I think my big lesson for Black Friday was remembering that no gift, no thing, no present, no material item is worth sinning. I had avoided Black Friday in the past because I did not want to be overtaken by greediness and grabbiness. I made it through this year without a fight, but because I struggle with the "wish-I-had-that" mentality, I find my mind is the bigger battlefield. Just looking at Black Friday ads or any Christmas catalog can get me thinking so much about stuff instead of what Christmas is supposed to be about. I have a long way to go in following 2 Corinthians 10:5, "We demolish arguments and every pretension that sets itself up against the knowledge of God, and we take captive every thought to make it obedient to Christ."

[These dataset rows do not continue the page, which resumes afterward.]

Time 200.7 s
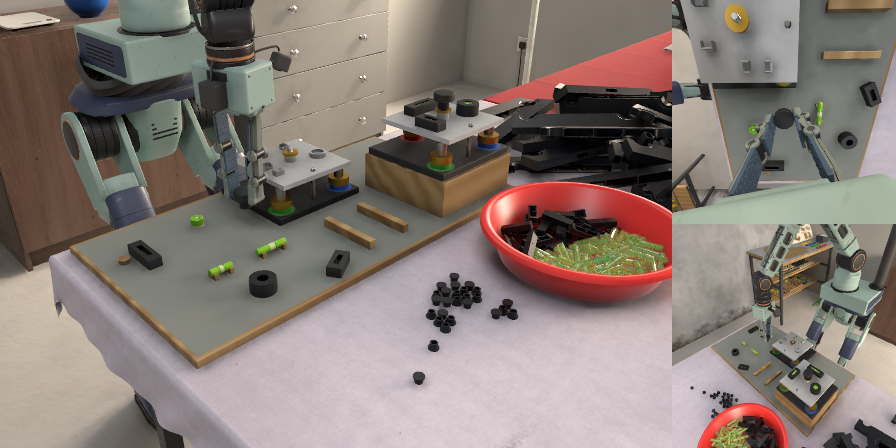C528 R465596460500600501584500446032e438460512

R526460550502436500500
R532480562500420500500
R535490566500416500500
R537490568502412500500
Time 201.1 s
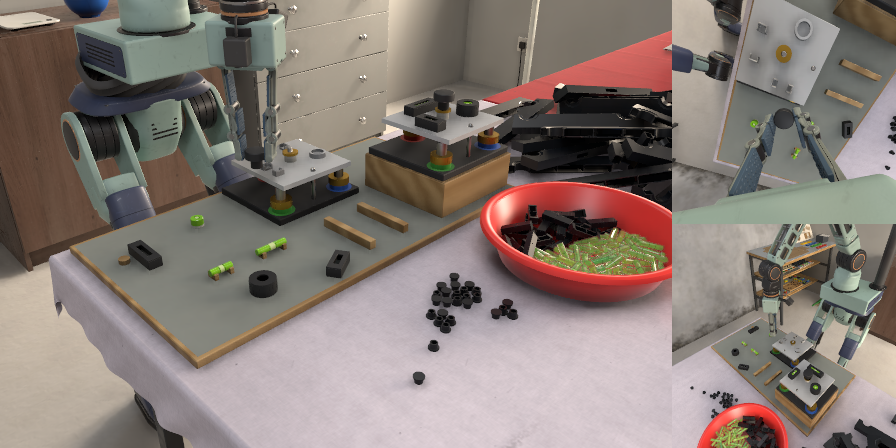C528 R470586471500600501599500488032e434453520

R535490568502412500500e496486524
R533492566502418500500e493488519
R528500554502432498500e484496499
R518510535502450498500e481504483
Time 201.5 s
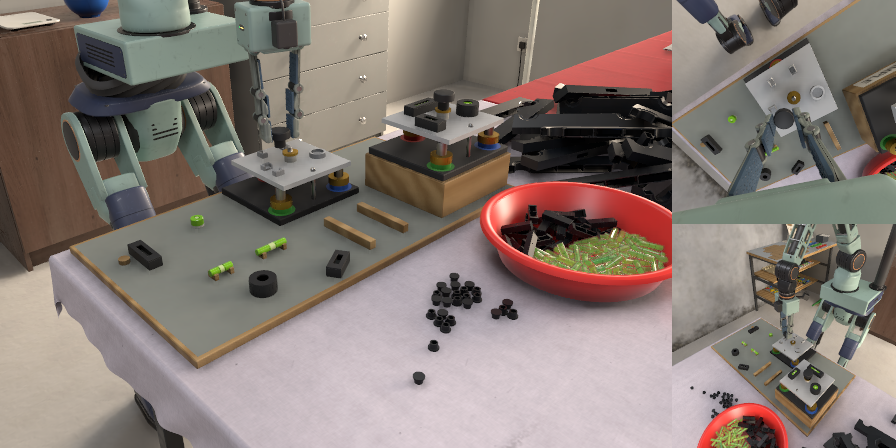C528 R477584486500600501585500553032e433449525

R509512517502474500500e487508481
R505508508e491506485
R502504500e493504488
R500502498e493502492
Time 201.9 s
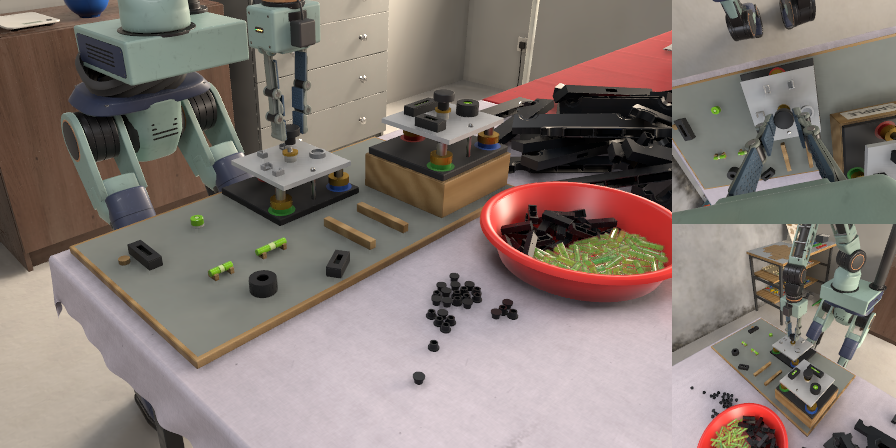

The "wish-I-had-that" attitude is a desire for more than what God has materially given me. Instead of being grateful for what I do have, I am only looking at all that I think I am being denied. Talk about entitlement. In our culture it's easy to excuse because we live here in the land of plenty. But God doesn't give me a pass on greed. In fact, He calls greed idolatry. Idolatry. I have to let that one sink in for a minute or two.

Tim Keller in his book Counterfeit Gods, says, "Idolatry is not just a failure to obey God, it is a setting of the whole heart on something besides God." I want my whole heart to be set on God. Knowing Him. Loving Him. Trusting Him. Resting in Him. Black Friday is not a bad thing or a good thing, it is neutral. What matters is not whether I go out with the crowds on Black Friday, but what my heart is set on every day.

Father, may my heart be set on You this season and all seasons. May I have a heart of contentment and thankfulness for the blessings You have generously poured out upon me. I have a healthy family. I have a warm bed. I am well-fed. I have shoes on my feet. I have clothes to wear. I have friends. I have a church family that loves and encourages me. I have a job I love. Thank you Father, I've gotten a steal of a deal.